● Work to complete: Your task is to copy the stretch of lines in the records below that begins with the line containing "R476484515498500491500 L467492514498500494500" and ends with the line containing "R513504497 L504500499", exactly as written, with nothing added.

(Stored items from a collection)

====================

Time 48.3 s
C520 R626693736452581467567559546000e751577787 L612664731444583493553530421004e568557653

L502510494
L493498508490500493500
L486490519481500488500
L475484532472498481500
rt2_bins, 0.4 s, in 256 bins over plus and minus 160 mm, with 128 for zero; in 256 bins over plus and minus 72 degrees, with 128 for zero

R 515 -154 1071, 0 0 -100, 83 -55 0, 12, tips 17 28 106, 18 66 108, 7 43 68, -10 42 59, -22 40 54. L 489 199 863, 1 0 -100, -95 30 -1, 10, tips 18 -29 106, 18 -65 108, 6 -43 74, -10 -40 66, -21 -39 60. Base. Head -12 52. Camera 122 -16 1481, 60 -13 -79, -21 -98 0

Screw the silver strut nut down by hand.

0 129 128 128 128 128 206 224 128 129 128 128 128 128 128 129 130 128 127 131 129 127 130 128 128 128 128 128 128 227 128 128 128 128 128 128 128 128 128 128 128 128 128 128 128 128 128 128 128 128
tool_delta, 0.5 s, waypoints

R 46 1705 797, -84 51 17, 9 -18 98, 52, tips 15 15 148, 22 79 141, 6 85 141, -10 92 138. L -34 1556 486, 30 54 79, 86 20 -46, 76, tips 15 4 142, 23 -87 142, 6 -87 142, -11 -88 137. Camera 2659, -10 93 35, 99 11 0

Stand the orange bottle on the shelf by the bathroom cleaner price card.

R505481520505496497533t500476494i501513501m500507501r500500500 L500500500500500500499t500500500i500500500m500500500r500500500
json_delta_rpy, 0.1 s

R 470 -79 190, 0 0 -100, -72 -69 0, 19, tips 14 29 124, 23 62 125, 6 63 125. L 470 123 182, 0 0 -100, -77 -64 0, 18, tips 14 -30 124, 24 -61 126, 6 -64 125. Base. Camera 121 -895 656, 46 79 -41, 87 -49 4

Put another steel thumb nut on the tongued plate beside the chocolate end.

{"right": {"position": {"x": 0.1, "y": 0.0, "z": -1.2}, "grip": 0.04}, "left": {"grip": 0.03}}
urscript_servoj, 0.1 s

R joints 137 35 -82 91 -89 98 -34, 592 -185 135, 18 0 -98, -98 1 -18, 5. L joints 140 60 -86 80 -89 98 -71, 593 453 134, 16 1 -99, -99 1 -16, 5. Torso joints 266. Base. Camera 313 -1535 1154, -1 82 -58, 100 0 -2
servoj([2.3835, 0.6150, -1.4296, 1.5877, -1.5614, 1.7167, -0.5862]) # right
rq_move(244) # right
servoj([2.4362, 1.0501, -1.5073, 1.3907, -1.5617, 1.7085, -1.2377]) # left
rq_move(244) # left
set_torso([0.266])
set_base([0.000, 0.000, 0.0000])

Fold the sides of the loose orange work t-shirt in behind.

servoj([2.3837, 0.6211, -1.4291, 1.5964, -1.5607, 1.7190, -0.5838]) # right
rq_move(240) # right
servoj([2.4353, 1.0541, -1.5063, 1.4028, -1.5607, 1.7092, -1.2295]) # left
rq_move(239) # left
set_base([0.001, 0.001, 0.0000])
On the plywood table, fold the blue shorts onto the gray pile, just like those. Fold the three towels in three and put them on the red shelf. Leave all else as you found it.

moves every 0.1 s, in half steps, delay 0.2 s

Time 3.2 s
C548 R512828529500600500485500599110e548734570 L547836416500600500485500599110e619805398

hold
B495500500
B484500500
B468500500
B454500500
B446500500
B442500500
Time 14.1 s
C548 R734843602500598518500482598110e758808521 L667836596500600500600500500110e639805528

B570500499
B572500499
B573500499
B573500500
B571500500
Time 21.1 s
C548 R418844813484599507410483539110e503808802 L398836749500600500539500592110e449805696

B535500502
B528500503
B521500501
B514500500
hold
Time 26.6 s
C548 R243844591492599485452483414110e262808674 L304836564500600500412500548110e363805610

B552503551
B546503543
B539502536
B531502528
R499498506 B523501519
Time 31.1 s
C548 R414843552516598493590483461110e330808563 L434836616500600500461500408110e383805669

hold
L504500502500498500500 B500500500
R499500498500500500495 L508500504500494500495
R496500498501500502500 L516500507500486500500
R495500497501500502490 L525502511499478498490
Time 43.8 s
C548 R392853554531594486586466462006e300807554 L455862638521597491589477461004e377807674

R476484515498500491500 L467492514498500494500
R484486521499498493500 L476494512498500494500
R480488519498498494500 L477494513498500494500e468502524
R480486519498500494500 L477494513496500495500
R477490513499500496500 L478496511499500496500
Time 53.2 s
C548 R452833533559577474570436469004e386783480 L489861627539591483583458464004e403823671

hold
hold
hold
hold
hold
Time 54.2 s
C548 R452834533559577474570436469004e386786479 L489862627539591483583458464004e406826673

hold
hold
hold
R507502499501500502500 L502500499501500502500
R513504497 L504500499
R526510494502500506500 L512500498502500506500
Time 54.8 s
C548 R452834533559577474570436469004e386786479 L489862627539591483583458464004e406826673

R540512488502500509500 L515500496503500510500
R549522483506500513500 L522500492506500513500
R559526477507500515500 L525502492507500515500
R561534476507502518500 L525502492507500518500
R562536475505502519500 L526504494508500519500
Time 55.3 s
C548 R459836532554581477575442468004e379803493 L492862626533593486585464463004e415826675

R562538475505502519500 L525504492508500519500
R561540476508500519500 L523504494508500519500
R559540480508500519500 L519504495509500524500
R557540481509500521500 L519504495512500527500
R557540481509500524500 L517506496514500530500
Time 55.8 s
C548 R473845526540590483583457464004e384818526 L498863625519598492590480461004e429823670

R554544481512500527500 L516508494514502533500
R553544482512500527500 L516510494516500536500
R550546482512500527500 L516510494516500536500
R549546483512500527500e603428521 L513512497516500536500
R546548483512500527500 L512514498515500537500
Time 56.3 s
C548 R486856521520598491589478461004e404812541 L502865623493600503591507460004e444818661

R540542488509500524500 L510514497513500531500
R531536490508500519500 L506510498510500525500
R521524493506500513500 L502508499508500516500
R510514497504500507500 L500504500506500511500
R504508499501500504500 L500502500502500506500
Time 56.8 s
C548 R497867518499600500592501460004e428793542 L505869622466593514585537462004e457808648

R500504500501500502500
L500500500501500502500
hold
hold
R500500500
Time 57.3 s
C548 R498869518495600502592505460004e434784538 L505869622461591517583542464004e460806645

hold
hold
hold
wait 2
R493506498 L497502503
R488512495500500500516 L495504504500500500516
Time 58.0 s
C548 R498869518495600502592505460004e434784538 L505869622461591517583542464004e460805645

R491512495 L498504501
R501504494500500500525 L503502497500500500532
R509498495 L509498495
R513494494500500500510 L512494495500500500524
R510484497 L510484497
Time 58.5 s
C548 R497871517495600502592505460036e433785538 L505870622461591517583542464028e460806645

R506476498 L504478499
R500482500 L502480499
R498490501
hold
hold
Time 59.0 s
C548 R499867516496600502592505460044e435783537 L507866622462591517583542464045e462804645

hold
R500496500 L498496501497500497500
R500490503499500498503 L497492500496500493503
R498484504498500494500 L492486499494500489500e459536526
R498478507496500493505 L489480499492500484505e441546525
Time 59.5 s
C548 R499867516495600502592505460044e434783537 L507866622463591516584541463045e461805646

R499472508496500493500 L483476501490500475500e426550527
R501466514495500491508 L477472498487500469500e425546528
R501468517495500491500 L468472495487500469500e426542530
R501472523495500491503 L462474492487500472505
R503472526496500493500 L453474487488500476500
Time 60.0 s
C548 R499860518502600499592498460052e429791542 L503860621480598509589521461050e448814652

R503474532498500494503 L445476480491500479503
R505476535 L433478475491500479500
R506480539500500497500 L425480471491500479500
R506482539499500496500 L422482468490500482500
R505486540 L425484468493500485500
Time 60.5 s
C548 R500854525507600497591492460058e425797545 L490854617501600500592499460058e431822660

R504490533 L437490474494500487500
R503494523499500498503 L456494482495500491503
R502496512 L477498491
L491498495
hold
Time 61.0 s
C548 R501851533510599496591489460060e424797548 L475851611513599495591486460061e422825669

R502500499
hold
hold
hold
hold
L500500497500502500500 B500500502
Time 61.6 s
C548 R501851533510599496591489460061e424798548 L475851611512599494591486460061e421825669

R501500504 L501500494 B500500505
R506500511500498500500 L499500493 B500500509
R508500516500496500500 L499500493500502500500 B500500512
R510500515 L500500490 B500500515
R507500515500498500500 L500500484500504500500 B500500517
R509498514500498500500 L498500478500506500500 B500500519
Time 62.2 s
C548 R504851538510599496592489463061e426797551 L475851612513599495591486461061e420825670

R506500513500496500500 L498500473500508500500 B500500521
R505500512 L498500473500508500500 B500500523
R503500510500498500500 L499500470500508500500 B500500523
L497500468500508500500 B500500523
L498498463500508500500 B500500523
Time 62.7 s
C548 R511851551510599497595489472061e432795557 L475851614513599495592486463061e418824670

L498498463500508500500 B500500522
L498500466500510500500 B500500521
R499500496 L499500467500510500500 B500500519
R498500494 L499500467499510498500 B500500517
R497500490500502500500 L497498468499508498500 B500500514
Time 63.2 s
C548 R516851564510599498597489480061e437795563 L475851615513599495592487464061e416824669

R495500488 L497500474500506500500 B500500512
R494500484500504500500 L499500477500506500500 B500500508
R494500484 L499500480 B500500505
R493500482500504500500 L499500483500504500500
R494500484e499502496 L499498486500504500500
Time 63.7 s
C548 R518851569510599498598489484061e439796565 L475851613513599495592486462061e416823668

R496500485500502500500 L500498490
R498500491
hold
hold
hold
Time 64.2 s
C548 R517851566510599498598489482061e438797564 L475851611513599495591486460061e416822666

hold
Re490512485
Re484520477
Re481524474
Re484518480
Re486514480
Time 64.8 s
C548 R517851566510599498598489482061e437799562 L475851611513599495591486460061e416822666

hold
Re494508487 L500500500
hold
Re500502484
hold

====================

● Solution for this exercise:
R476484515498500491500 L467492514498500494500
R484486521499498493500 L476494512498500494500
R480488519498498494500 L477494513498500494500e468502524
R480486519498500494500 L477494513496500495500
R477490513499500496500 L478496511499500496500
Time 53.2 s
C548 R452833533559577474570436469004e386783480 L489861627539591483583458464004e403823671

hold
hold
hold
hold
hold
Time 54.2 s
C548 R452834533559577474570436469004e386786479 L489862627539591483583458464004e406826673

hold
hold
hold
R507502499501500502500 L502500499501500502500
R513504497 L504500499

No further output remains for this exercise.